En Dune: parte dos todo aparenta ser profundo, pero para demostrarlo se tiene que enunciar. Se dice en alto. Hay un momento en el que Paul Atreides mira al anillo que le dejó su padre. Un gesto suficiente para que entendamos lo que piensa en ese momento, pero Villeneuve, al guion junto a Jon Spaihts, cree que es mejor que el personaje lo diga, porque todo el mundo sabe que cuando uno está solo en un desierto perdido en los confines del universo le da por hablar en alto con el fantasma de su padre.
Hay una escena en la que queda en evidencia esa autoconsciencia de la película y es en la presentación del personaje de Austin Butler, que recurre a un blanco y negro justificado de forma torticera, porque el blanco y negro es más autoral que los ocres del desierto. Butler, por cierto, es el que mejor parado sale del reparto principal junto a Rebecca Ferguson y un Javier Bardem que es el único que parece divertirse de todo el reparto. A Dune le falta humor, le falta ligereza. Precisamente lo que aporta Bardem.
Los cacareados fichajes, menos el de Butler, se quedan en casi cameos, incluido el de una Florence Pugh a la que se usa para colar una voz en off que aparece y desaparece según el antojo de los guionistas, y el de Lea Seydoux, reducido a una escena a pesar de tener tres horas de metraje para darle algo más de desarrollo. También está la aparición sorpresa (ya no tanto porque se desveló en la primera alfombra roja y se ha contado en todos los medios) de Anya Taylor-Joy en un personaje que aquí aparece como otra voz en off, en esta ocasión la de un feto (sí, un feto que el espectador ve y que habla como si fuera una influencer de Instagram haciendo de poeta) y en persona un flash forward que anuncia una inminente tercera parte.

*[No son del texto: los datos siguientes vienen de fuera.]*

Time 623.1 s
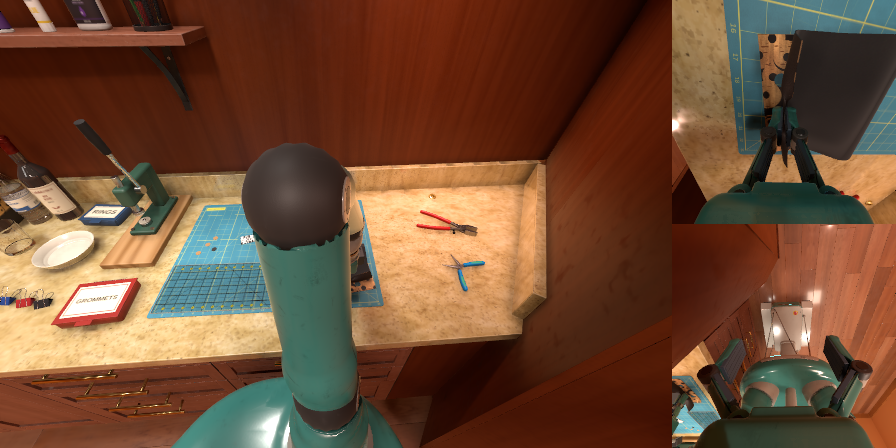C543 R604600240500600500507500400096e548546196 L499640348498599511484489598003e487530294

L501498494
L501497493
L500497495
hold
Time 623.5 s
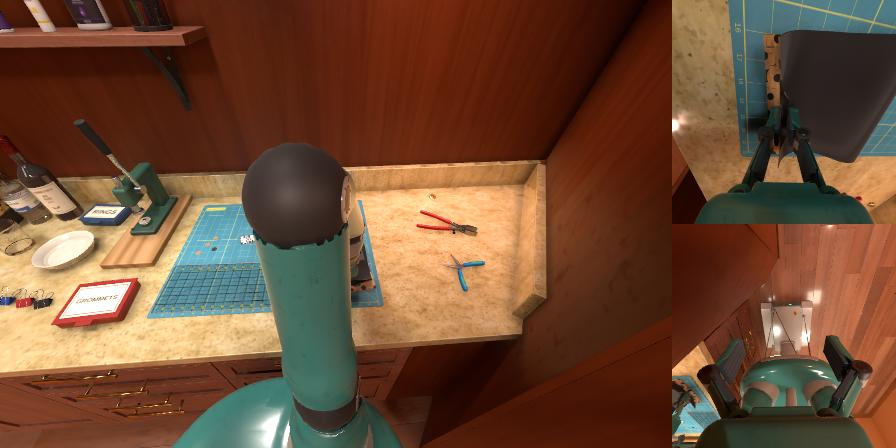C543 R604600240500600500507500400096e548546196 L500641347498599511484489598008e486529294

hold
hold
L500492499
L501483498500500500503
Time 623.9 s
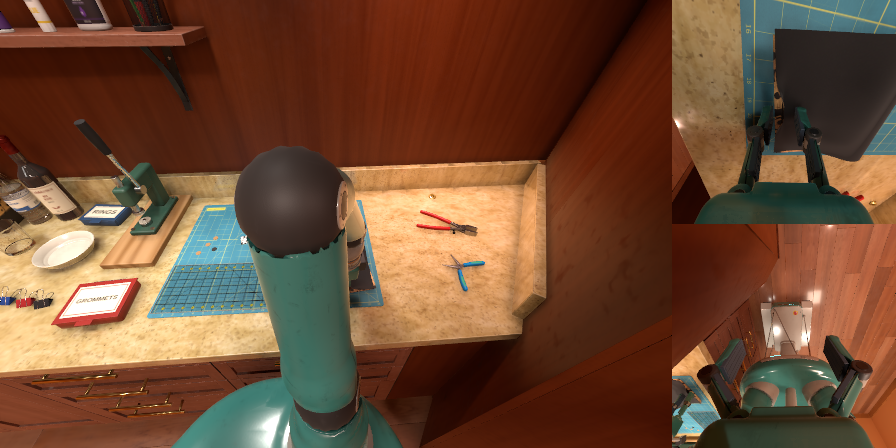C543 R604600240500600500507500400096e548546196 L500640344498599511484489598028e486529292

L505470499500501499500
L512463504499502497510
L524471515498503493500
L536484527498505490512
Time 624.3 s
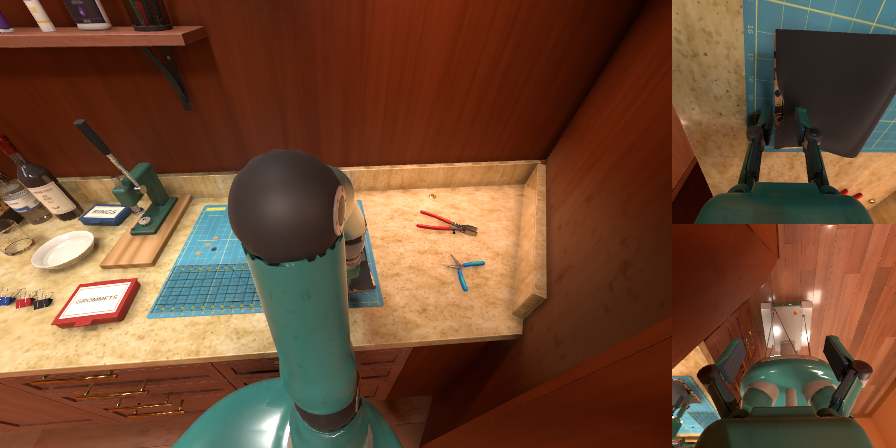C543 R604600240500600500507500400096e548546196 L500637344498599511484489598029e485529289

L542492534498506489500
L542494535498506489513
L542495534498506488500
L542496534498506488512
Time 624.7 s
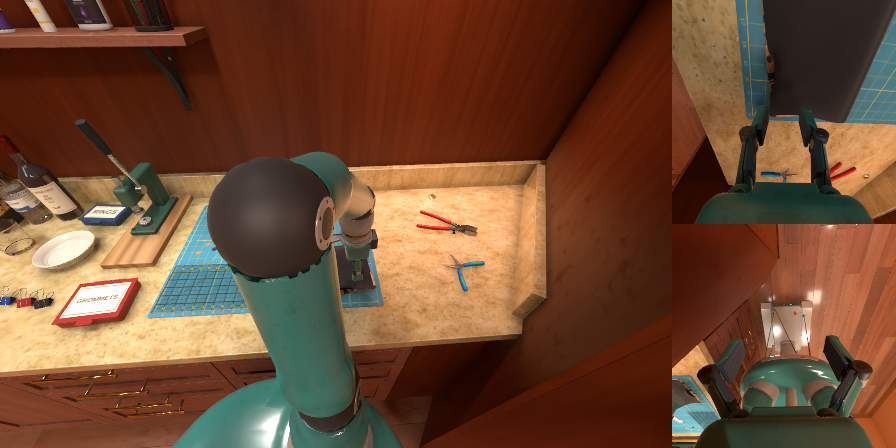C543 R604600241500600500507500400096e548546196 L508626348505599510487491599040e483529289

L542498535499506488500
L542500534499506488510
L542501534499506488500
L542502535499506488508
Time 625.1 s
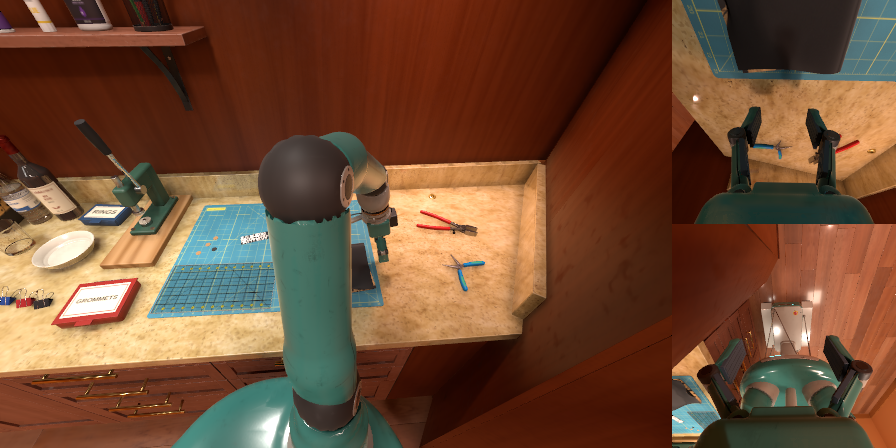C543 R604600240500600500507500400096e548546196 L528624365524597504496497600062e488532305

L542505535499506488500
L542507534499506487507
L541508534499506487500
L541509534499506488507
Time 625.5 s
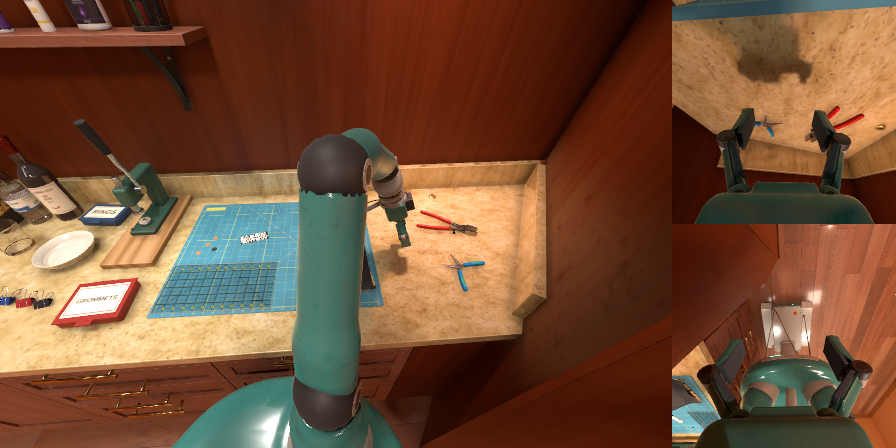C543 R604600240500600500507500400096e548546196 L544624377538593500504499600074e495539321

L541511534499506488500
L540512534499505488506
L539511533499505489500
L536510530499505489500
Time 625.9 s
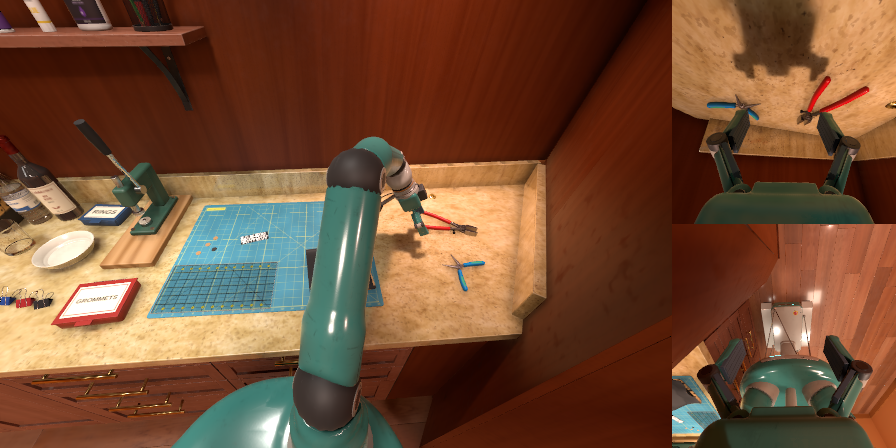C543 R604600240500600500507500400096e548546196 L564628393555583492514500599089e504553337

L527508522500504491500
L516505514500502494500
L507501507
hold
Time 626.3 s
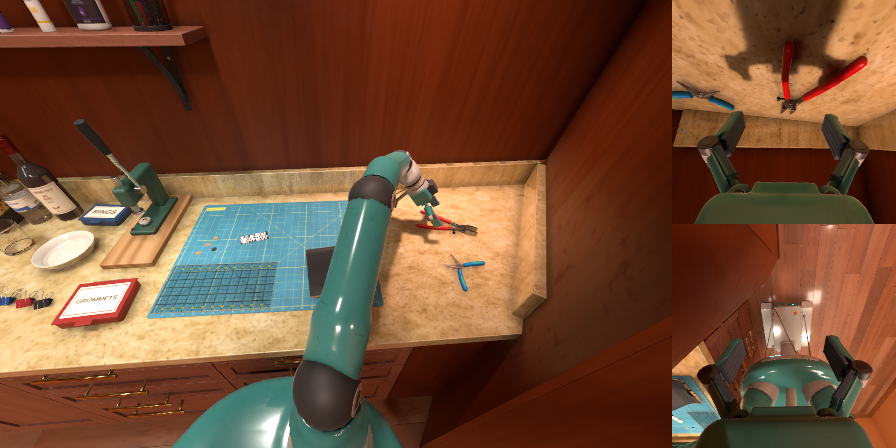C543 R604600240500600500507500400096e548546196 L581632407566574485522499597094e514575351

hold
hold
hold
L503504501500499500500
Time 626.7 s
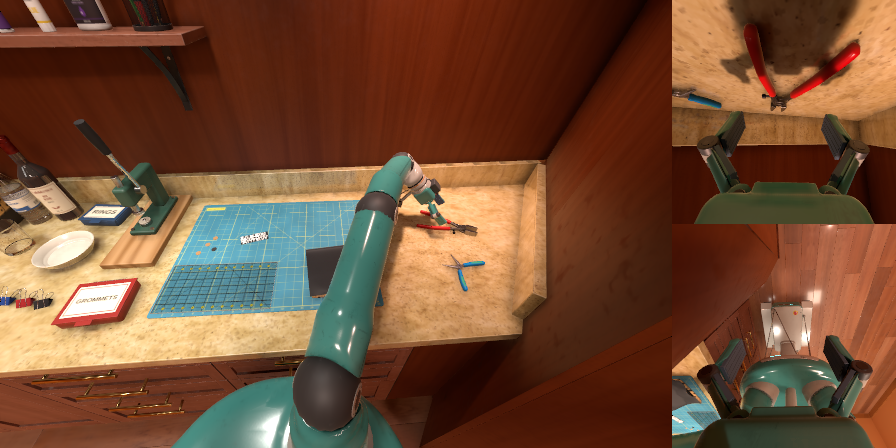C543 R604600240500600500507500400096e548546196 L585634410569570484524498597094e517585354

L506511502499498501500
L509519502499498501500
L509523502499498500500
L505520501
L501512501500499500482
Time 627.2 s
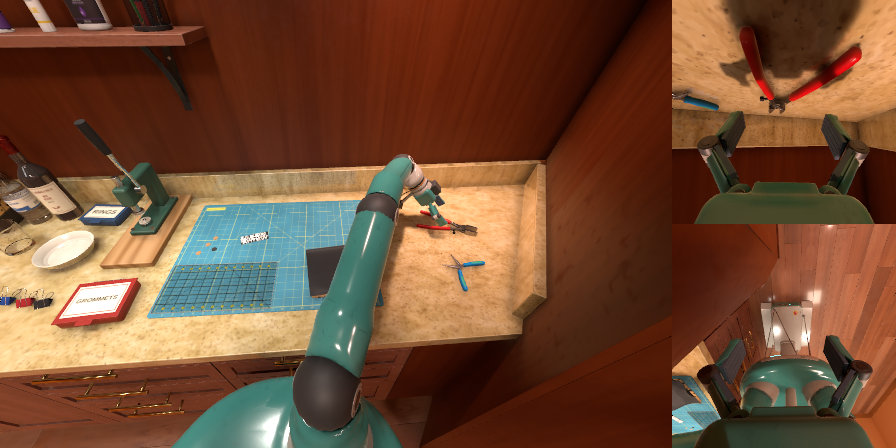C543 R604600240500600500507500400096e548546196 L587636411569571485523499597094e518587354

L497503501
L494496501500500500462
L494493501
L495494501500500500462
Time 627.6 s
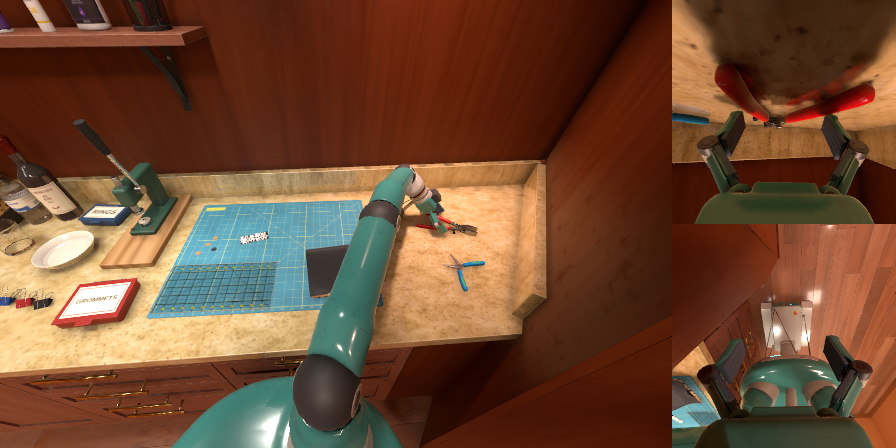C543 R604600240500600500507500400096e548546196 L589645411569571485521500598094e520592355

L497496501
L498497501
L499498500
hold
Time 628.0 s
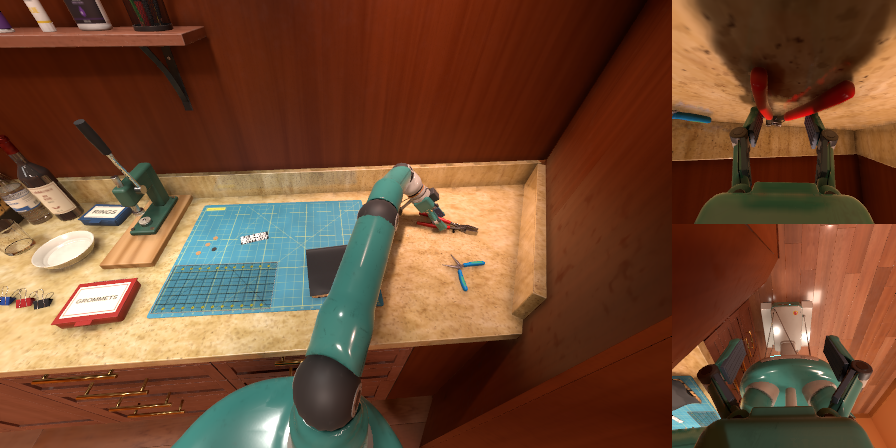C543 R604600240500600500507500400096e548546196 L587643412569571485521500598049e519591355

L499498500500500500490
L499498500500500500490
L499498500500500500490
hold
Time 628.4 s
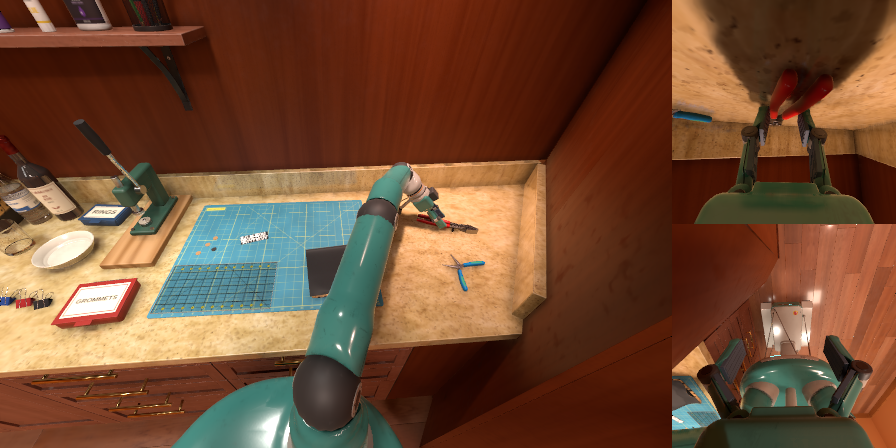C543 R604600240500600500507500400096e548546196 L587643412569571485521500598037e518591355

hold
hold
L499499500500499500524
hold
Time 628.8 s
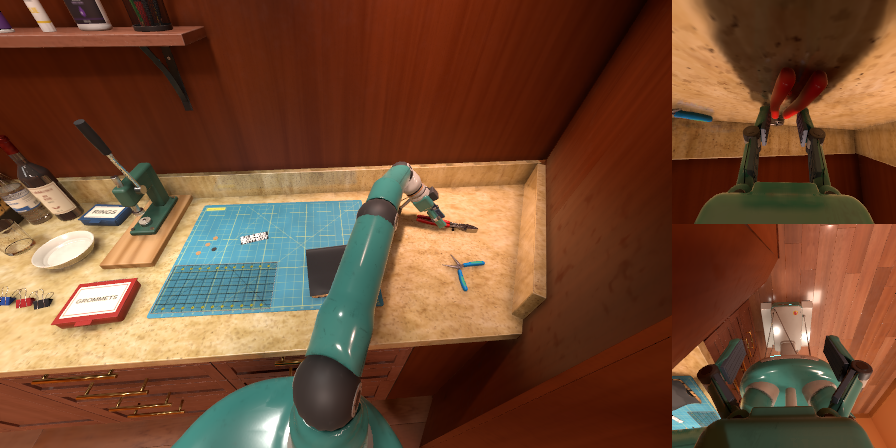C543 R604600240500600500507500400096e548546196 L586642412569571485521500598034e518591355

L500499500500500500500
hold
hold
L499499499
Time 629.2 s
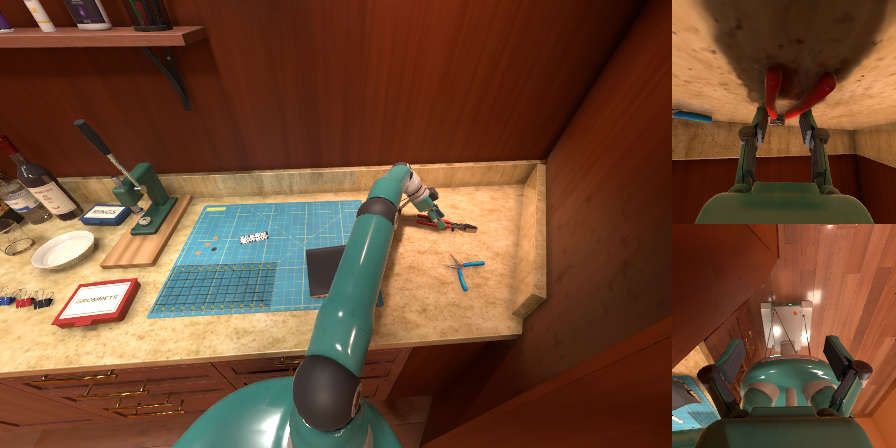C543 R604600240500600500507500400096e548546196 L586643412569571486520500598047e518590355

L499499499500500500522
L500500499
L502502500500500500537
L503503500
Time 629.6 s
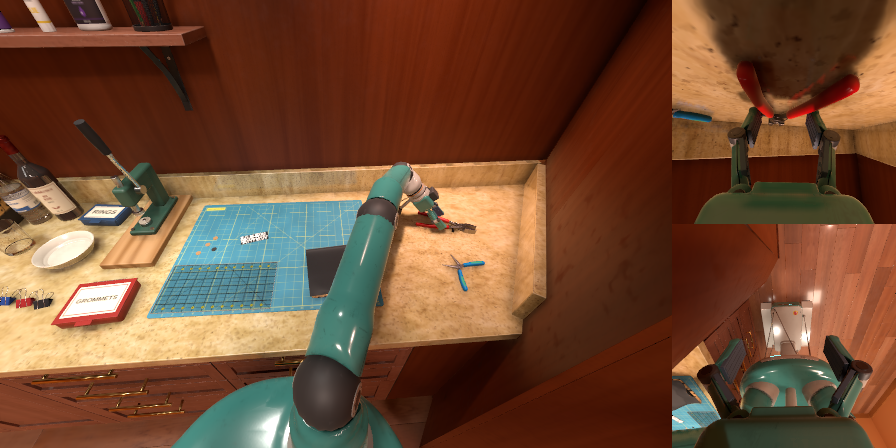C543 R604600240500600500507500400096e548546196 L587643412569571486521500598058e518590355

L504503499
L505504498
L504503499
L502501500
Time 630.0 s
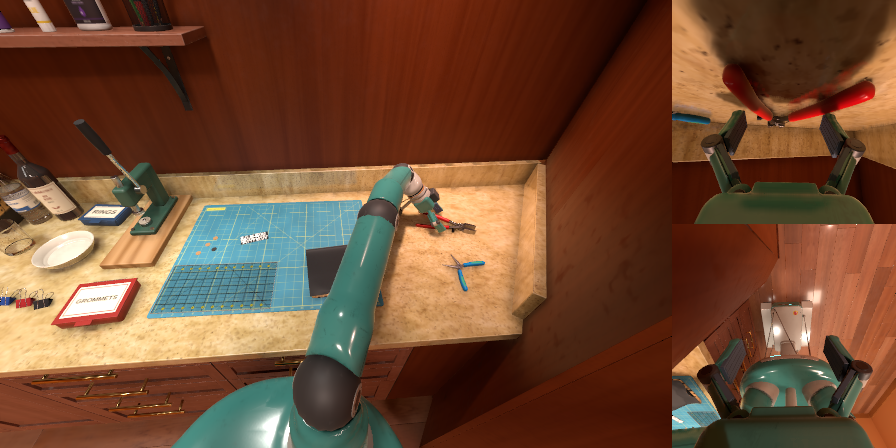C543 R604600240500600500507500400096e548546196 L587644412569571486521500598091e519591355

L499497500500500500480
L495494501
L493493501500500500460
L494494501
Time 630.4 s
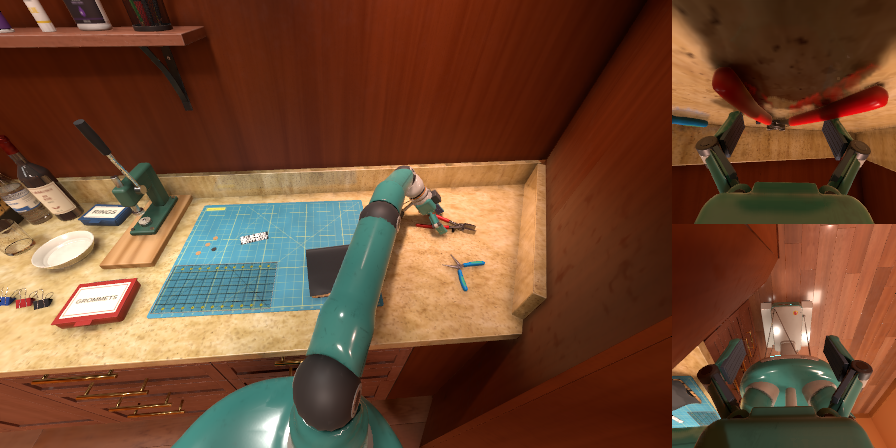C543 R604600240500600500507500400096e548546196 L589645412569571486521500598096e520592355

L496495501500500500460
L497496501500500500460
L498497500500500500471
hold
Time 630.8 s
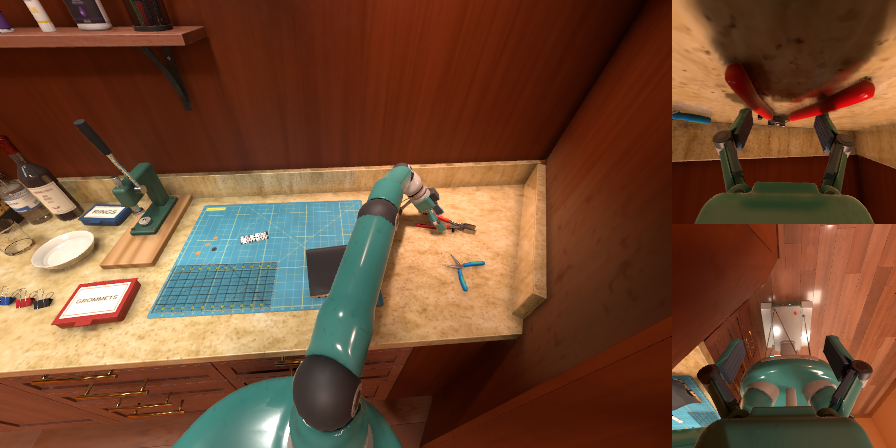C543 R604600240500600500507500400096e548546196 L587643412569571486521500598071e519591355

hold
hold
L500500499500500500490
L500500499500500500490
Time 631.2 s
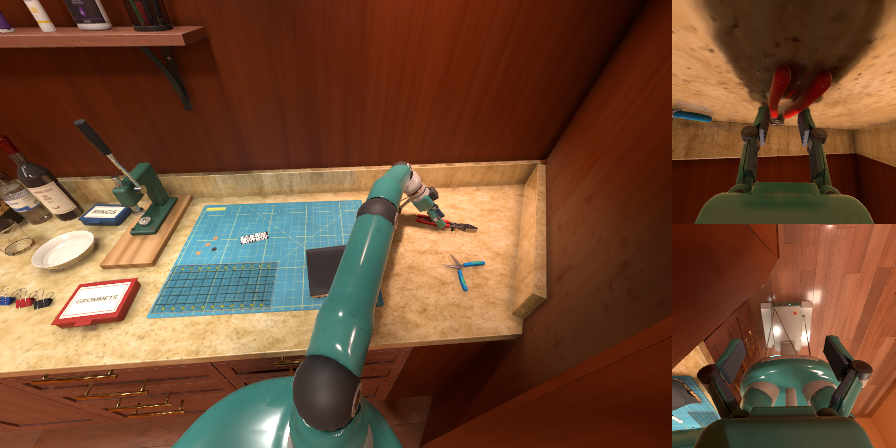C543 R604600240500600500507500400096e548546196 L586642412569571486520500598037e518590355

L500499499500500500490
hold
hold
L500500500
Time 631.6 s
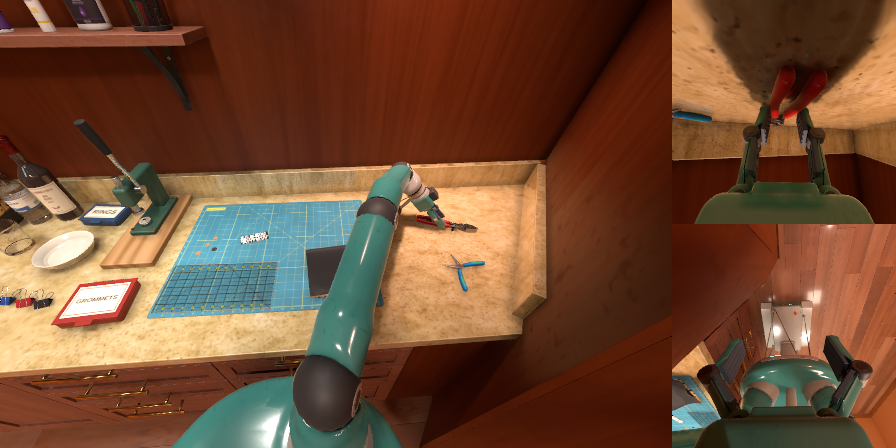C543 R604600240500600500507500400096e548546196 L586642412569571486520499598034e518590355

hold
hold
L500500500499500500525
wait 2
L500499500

Sería injusto decir que Dune: parte dos es un descalabro. Ya quisieran para sí la mayoría de blockbusters la mitad de ideas que propone Villeneuve (aunque no todas le salgan), e incluso hay dramáticamente una propuesta interesante, la de la creación del líder y el uso de la fe y los fundamentalismos para convencer a la masa. El problema es que todo ello queda embarrado en una narración deslavazada que acaba haciéndose bola al espectador. Muchas veces lo profundo se confunde con lo oscuro y dramático, y no tiene que ver. La ligereza a veces ayuda, y aquí nadie parece saberlo.
Para terminar habría que recurrir, de nuevo, a Céline Sciamma. Hace unos meses la directora reflexionaba sobre la duración de las películas y aseguraba que aquellos que hacen películas de tres horas están haciendo activismo para si mismos, “no para el cine”. Solo un dato, la película de Villenueve dura 166 minutos. La reciente ganadora del Oso de Oro, la brillante Dahomey, 67 minutos. Hay más intención en la escasa hora del filme de Mati Diop que en este mamotreto espectacular pero sobredimensionado y agotador.